Consol. School Dist., 141 F.R.D. 88, 90 (N.D. Ill. 1992) (internal quotation marks omitted)). An order is “clearly erroneous” only when “the district court is left with the definite and firm conviction that a mistake has been made.” Weeks v. Samsung Heavy Indus. Co., Ltd., 126 F.3d 926, 943 (7th Cir. 1997). “If ‘there are two permissible views, the reviewing court should not overturn the decision solely because it would have chosen the other view.’” Saunders, 2017 WL 3082036, at *3 (quoting Ball v. Kotter, No. 08-cv-1613, 2009 WL 3824709, at *3 (N.D. Ill. Nov. 12, 2009) (internal quotation marks and citation omitted)). ANALYSIS Plaintiff asks that we set aside the January 27, 2021 Order in the following respects: (1) require Defendant City of Chicago to answer Plaintiff’s Third Set of Interrogatories; (2) require Defendants to answer Plaintiff’s Fourth Requests to Produce; and (3) allow Plaintiff to depose the lead COPA investigator after “the conclusion and disclosure of the COPA report regarding the shooting of Plaintiff.” (Objections at 7.) We take Plaintiff’s requests in turn.

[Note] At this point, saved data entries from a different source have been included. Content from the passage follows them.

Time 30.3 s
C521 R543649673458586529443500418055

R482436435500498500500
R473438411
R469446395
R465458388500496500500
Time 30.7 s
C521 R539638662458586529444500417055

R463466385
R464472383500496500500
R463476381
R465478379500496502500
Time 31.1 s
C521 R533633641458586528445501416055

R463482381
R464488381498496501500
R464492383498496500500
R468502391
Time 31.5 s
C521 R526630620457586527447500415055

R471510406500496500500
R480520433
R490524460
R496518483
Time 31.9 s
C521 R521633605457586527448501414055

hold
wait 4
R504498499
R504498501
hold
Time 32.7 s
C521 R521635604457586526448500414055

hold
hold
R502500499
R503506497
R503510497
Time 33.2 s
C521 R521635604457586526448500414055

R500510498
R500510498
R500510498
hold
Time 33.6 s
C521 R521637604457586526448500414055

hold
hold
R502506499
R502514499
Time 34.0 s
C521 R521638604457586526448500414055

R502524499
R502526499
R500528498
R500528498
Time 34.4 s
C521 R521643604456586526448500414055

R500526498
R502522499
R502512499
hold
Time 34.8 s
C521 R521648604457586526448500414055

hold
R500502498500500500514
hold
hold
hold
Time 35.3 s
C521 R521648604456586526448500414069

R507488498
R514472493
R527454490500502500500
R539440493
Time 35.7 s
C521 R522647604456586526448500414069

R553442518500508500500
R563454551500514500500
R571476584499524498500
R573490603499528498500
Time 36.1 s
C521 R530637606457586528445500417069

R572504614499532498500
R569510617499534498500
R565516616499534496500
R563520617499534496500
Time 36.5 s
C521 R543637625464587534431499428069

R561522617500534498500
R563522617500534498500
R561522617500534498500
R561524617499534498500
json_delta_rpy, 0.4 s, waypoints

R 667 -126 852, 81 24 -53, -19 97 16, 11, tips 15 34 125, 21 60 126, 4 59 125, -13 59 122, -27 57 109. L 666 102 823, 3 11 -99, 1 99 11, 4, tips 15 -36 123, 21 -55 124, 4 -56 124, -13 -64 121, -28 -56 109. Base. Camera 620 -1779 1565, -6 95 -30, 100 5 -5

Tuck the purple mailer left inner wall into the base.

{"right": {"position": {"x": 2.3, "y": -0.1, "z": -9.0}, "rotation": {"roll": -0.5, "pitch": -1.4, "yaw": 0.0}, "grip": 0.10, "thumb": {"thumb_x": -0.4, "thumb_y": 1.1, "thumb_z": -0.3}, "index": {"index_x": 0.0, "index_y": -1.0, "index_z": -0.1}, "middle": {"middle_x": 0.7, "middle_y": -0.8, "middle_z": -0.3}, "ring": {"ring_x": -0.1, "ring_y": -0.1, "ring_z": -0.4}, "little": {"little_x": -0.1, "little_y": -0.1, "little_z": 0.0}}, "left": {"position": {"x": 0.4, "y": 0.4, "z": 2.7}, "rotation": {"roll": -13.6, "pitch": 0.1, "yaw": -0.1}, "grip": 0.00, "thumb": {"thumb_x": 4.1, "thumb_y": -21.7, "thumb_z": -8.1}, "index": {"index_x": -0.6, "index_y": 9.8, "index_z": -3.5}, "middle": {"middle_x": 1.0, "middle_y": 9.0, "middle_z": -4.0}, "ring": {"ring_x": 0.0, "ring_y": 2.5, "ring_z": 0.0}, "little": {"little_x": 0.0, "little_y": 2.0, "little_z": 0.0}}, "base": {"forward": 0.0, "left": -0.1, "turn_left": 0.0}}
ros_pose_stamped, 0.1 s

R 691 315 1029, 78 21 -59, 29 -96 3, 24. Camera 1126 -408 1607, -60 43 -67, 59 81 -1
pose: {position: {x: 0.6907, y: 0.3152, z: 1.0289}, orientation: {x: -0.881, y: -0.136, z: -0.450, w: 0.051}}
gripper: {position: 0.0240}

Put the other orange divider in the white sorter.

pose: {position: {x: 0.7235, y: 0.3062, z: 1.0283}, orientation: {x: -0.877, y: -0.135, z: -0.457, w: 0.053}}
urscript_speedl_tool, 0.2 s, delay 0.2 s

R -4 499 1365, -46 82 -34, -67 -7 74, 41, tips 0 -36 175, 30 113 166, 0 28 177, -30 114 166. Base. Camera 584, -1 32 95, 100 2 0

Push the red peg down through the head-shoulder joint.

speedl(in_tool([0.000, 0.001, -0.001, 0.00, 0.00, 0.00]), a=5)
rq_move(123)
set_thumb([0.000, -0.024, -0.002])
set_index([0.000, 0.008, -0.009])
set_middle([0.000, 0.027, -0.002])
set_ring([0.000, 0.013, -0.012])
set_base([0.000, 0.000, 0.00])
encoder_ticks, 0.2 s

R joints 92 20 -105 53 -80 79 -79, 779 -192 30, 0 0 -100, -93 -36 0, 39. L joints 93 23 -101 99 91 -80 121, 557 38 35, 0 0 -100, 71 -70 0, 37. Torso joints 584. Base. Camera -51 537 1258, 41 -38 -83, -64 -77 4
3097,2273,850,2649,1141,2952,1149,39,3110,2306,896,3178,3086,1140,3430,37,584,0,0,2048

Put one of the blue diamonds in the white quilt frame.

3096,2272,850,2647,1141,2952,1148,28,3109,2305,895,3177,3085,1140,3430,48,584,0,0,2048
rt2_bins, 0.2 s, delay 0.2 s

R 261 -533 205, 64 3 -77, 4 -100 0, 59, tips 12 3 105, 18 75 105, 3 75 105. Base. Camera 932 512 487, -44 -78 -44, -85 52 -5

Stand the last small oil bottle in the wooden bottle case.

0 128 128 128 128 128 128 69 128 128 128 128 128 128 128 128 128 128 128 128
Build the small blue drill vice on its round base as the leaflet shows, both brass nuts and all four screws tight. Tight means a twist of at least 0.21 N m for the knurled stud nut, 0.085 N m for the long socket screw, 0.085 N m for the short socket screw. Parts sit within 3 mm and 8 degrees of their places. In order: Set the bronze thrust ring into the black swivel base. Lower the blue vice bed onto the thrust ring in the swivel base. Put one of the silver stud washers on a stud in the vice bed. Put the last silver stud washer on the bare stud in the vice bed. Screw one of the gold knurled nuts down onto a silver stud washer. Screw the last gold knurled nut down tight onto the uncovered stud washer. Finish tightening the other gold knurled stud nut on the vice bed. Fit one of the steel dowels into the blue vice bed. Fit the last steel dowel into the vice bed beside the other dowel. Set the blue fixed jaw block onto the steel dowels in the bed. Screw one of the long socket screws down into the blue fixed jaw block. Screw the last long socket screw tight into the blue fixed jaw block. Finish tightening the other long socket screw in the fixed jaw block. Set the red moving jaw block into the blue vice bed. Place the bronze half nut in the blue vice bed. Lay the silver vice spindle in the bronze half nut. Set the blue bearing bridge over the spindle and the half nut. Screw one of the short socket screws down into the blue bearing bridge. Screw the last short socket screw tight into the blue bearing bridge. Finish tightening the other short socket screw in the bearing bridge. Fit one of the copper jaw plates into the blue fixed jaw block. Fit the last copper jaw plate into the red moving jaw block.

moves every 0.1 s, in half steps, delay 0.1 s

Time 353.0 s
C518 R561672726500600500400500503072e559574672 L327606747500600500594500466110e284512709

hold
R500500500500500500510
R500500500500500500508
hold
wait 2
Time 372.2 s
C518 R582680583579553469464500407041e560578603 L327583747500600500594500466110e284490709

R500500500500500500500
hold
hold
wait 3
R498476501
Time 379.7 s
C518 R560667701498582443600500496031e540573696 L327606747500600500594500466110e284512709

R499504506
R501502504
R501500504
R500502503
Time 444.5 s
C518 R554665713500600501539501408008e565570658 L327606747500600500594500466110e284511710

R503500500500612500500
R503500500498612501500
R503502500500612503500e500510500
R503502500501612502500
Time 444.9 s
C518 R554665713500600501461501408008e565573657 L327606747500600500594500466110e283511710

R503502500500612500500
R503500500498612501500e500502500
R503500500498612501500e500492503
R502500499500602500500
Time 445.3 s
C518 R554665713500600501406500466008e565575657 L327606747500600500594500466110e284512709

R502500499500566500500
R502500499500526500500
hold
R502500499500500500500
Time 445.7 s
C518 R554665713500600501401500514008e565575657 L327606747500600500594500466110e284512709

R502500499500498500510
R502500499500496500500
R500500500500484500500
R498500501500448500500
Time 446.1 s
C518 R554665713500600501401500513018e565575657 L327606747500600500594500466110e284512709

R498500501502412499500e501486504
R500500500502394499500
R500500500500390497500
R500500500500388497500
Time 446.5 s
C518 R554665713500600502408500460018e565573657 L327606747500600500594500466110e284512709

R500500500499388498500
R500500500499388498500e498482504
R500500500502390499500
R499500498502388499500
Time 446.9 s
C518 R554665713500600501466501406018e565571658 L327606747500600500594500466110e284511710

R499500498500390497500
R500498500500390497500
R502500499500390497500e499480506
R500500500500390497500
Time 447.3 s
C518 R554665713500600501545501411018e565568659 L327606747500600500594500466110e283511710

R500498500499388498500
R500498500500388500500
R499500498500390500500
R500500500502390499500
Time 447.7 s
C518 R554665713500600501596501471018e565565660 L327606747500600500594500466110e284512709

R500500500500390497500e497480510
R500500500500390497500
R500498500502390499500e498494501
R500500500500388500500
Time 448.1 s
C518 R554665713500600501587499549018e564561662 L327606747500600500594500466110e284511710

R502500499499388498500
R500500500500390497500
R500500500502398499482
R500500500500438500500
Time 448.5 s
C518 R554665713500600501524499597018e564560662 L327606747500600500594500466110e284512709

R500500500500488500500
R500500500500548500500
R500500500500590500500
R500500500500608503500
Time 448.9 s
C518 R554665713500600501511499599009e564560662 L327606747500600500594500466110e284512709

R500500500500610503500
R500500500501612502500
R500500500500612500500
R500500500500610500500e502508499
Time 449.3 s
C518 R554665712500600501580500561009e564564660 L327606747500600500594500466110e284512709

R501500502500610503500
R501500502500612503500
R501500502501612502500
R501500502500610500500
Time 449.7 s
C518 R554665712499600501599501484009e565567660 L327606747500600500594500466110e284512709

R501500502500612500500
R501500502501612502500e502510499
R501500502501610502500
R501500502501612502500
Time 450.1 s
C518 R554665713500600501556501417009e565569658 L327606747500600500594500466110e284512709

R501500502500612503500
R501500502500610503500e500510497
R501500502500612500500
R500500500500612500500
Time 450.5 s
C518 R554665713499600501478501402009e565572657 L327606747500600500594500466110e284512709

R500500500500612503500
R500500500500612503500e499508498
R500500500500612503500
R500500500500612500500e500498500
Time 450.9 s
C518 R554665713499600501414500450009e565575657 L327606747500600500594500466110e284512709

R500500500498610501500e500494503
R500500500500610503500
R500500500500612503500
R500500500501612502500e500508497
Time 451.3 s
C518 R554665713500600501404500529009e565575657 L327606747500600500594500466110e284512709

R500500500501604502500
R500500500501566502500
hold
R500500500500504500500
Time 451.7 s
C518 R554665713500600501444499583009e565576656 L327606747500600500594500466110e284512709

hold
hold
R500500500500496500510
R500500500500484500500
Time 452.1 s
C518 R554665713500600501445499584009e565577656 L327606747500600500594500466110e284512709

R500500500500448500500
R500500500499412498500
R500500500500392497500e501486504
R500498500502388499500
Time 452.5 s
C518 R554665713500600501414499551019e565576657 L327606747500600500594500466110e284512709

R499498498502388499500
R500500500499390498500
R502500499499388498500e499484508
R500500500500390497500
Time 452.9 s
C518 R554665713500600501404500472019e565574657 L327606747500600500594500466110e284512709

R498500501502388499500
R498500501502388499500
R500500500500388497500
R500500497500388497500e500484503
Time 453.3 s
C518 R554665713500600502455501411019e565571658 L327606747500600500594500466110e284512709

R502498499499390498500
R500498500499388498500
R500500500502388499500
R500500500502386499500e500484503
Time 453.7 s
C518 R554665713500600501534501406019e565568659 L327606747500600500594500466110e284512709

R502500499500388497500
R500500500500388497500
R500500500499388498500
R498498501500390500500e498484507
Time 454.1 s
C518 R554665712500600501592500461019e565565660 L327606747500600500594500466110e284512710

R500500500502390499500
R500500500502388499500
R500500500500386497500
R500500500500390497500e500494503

I. Plaintiff’s Third Set of Interrogatories

Magistrate Valdez denied Plaintiff’s request for leave to propound additional interrogatories on several grounds. (January 27, 2021 Order at 7–8.) First, Magistrate Valdez concluded that Plaintiff’s Third Set of Interrogatories, consisting of twelve interrogatories requesting information regarding the underlying incident, were not proportional to the needs of the case and that Plaintiff had not provided sufficient reason to exceed the number of interrogatories allowed under Federal Rule of Civil Procedure 33. (Id. at 7–8.) Second, she concluded that interrogatories seeking information about certain incidents across the whole of the Chicago Police Department were “exceedingly overbroad and disproportionate to the needs of the case” and that Plaintiff had not adequately explained why he needed such information. (Id. at

8.) Third, she concluded that as to the remaining interrogatories, Plaintiff had “ample opportunity” to obtain information over the preceding two years and had not explained why he delayed in filing his motion until right before the extended fact discovery deadline had passed. (Id. at 8.) Plaintiff takes issue with Magistrate Valdez’s conclusion that Plaintiff’s Third Set of Interrogatories were not proportional to the needs of the case and that Plaintiff had not provided convincing reasons to exceed the number of interrogatories allowed under the Federal Rules. (Objections at 4–5.) However, Plaintiff fails to specify why Magistrate Valdez’s ruling was “clearly erroneous” or “contrary to law.” (See generally id.) Instead, he vaguely asserts that his case is “unique…with differing interests” without explaining why that might be the case or why that might justify a departure from the Federal Rules. (Id.